En agosto de 2023 yo solo quería descansar. Había terminado un ciclo escolar extenuante: de un lado, mi labor como Asesor Técnico Pedagógico en lenguaje oral y escrito; del otro, mis clases en el IEENN. Ambos frentes me habían dejado con esa mezcla de satisfacción y agotamiento que solo entiende quien vive al ritmo del calendario escolar. Así que cuando llegamos con mi familia a un pequeño hotel en Puerto Vallarta, lo único que buscaba era silencio, agua fresca y la compañía de mi hija, que entonces tenía apenas cuatro años.
Las mañanas transcurrían sin prisa, entre chapoteos en la alberca y los juegos improvisados que mi esposa y mi hija inventaban. Por las tardes, el ritual era recostarme en la cama, poner una película cualquiera y dejar que la mente se fuera por un rato. Incluso me había dado el lujo de un gesto radical: raparme. Creí que todo ese mes estaría dedicado a descansar, lejos de salones, aulas y reuniones. La imagen en el espejo me recordaba que, al menos por unos días, me permitía no pensar en formalidades.
Trataba de mantenerme al margen de las noticias, aunque no del todo: había un tema que me resultaba imposible ignorar. Ese verano se avecinaba la publicación de los nuevos Libros de Texto Gratuitos, los mismos que entrarían en uso a partir del ciclo escolar 2023-2024. Yo había colaborado en uno de esos proyectos y la sola idea de que pronto circularían en manos de maestros y alumnos me provocaba una mezcla de orgullo y ansiedad. Encendía la televisión y veía cómo se agitaba una campaña feroz de desinformación: acusaciones de ideología, sesgos, adoctrinamiento. Cada noticiero repetía las consignas con distinta voz, pero con el mismo tono alarmista. Y yo, a pesar de la calma aparente de mis días de vacaciones, no podía evitar preguntarme en qué terminaría todo aquello.
Fue justo el último día de descanso cuando sonó el teléfono. La llamada provenía de la Ciudad de México. La invitación era tan clara como inesperada: participar en una serie de conferencias en el Salón de la Tesorería de Palacio Nacional, a lado de la Secretaria de Educación Pública. Yo tendría que presentar la estructura y los rasgos principales del proyecto en el que había trabajado, explicar que los propios docentes mexicanos habíamos estado detrás de los materiales y, sobre todo, responder a las críticas que en esos días inundaban los medios.

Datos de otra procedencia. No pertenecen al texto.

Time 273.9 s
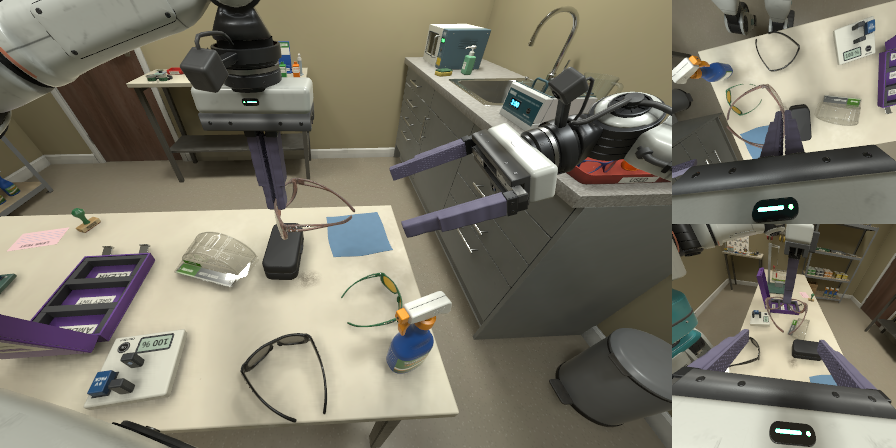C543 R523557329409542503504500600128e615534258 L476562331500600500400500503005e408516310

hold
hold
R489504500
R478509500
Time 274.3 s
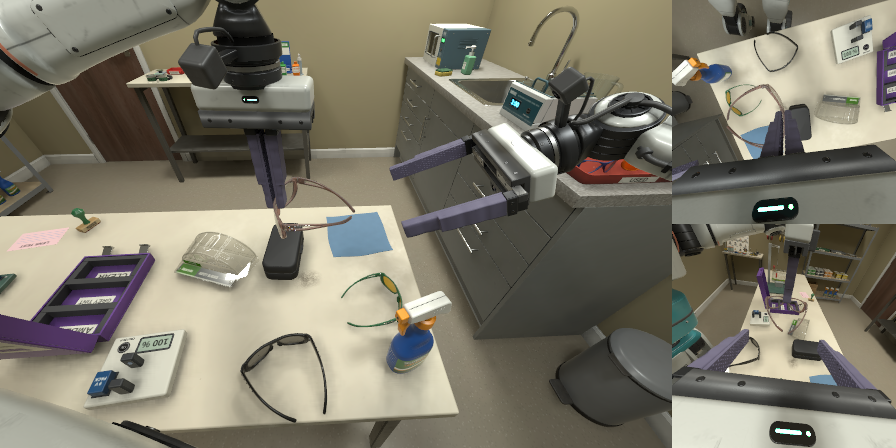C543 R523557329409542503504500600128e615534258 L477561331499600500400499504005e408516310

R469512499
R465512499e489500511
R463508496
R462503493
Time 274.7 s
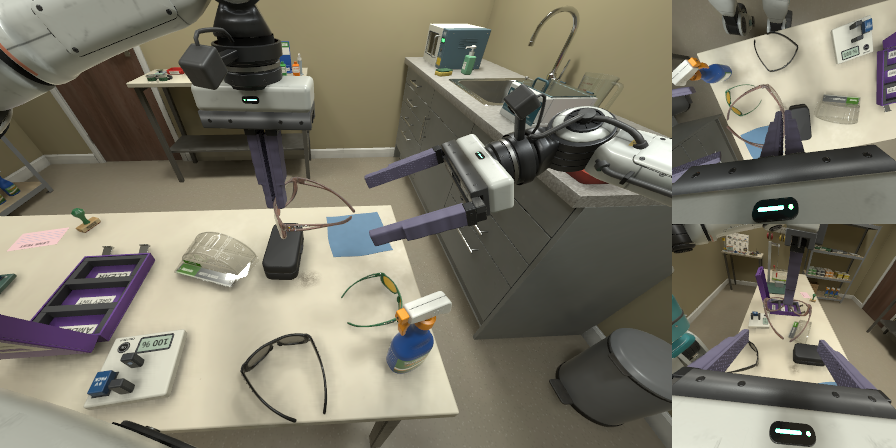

Acepté sin pensarlo demasiado. Me emocionaba la posibilidad de hablar en un recinto que desde niño me había fascinado. Lo conocí primero en las páginas de mis propios libros de texto, en una ilustración que mostraba su arquitectura solemne. Años después lo vi de cerca en el Centro Histórico de la capital, y la impresión fue la misma: un lugar cargado de historia. Ahora se me abría la puerta para estar dentro, y además con una tarea nada sencilla.

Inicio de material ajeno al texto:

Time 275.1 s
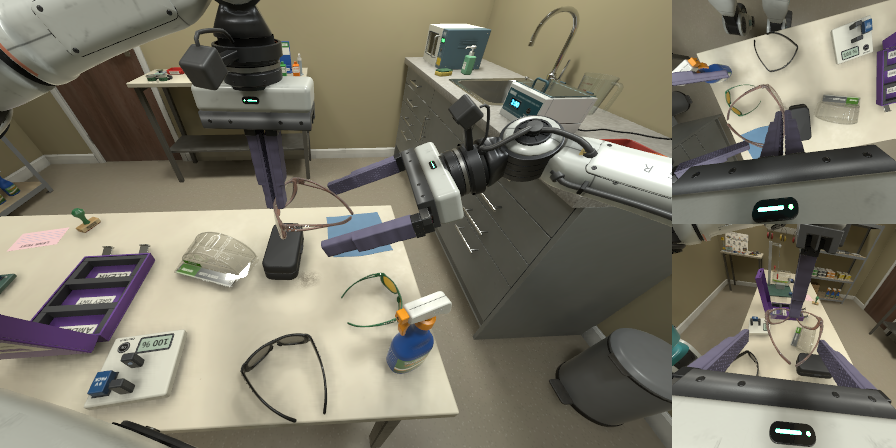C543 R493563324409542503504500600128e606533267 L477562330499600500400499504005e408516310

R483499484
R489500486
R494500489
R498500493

Esa misma tarde organizamos el regreso a Tepic. Al amanecer siguiente tomé camino: primero a la central de camiones, después al aeropuerto de Guadalajara y, de ahí, el vuelo hacia la Ciudad de México. Durante el trayecto, entre maletas y esperas, abrí la computadora y comencé a preparar unas diapositivas. Imaginaba posibles preguntas, trazaba mentalmente las ideas centrales de lo que diría. El descanso había terminado: estaba a punto de enfrentar una experiencia que marcaría un antes y un después en mi vida profesional… y lo haría, además, con la cabeza rapada.